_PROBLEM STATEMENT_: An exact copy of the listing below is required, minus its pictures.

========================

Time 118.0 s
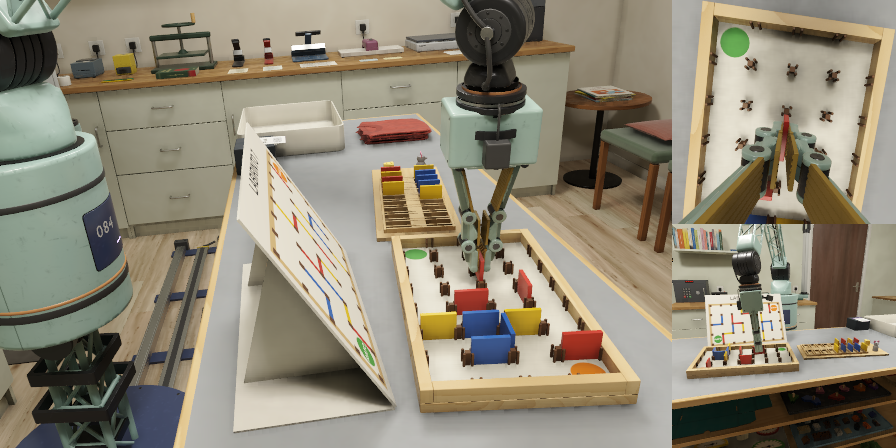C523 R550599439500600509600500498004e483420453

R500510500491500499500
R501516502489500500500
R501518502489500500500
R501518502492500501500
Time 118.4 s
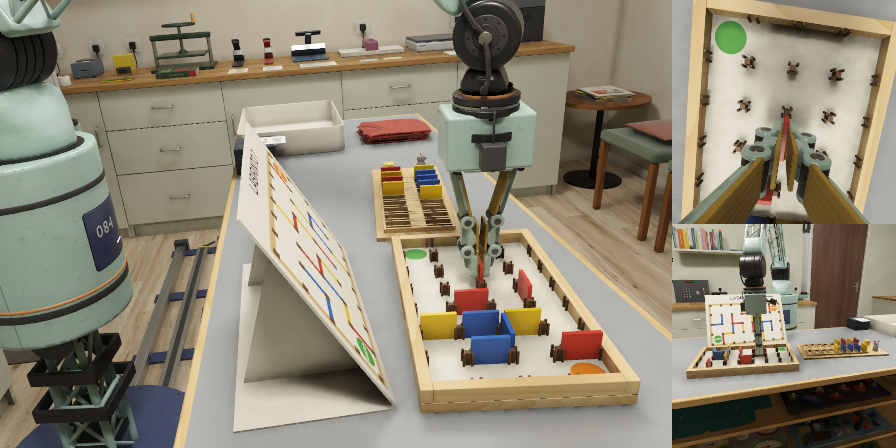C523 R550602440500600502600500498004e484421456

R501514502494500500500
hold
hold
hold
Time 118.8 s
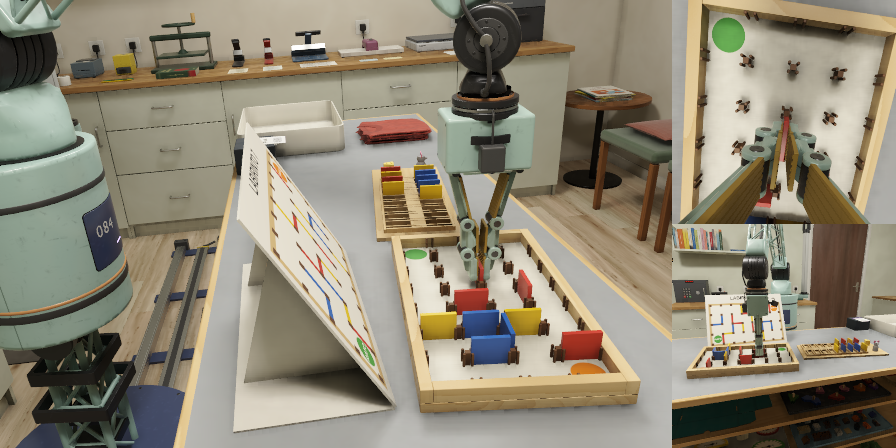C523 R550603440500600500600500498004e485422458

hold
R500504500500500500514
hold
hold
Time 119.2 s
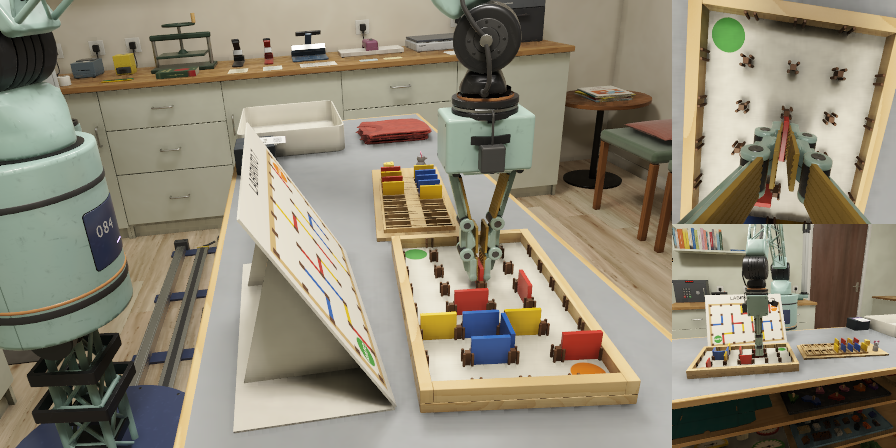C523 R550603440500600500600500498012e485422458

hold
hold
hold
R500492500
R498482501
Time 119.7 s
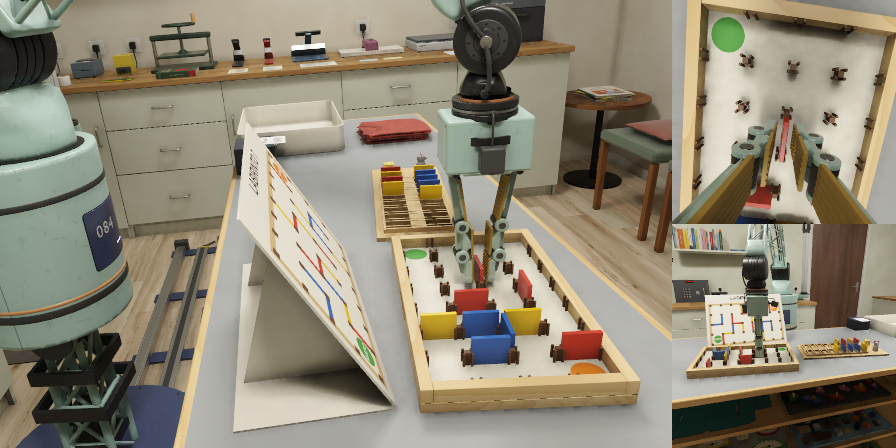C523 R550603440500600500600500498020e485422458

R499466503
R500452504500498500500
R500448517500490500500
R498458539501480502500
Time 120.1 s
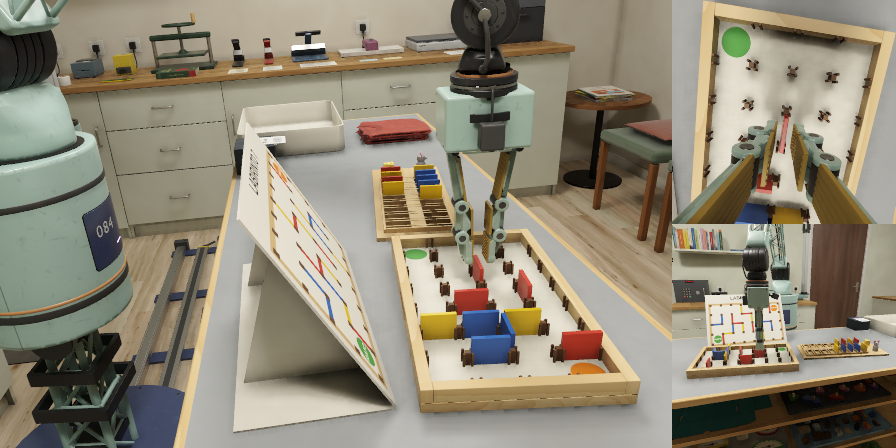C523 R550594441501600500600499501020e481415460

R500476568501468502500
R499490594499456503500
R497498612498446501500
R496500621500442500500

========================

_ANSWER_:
Time 118.0 s
C523 R550599439500600509600500498004e483420453

R500510500491500499500
R501516502489500500500
R501518502489500500500
R501518502492500501500
Time 118.4 s
C523 R550602440500600502600500498004e484421456

R501514502494500500500
hold
hold
hold
Time 118.8 s
C523 R550603440500600500600500498004e485422458

hold
R500504500500500500514
hold
hold
Time 119.2 s
C523 R550603440500600500600500498012e485422458

hold
hold
hold
R500492500
R498482501
Time 119.7 s
C523 R550603440500600500600500498020e485422458

R499466503
R500452504500498500500
R500448517500490500500
R498458539501480502500
Time 120.1 s
C523 R550594441501600500600499501020e481415460

R500476568501468502500
R499490594499456503500
R497498612498446501500
R496500621500442500500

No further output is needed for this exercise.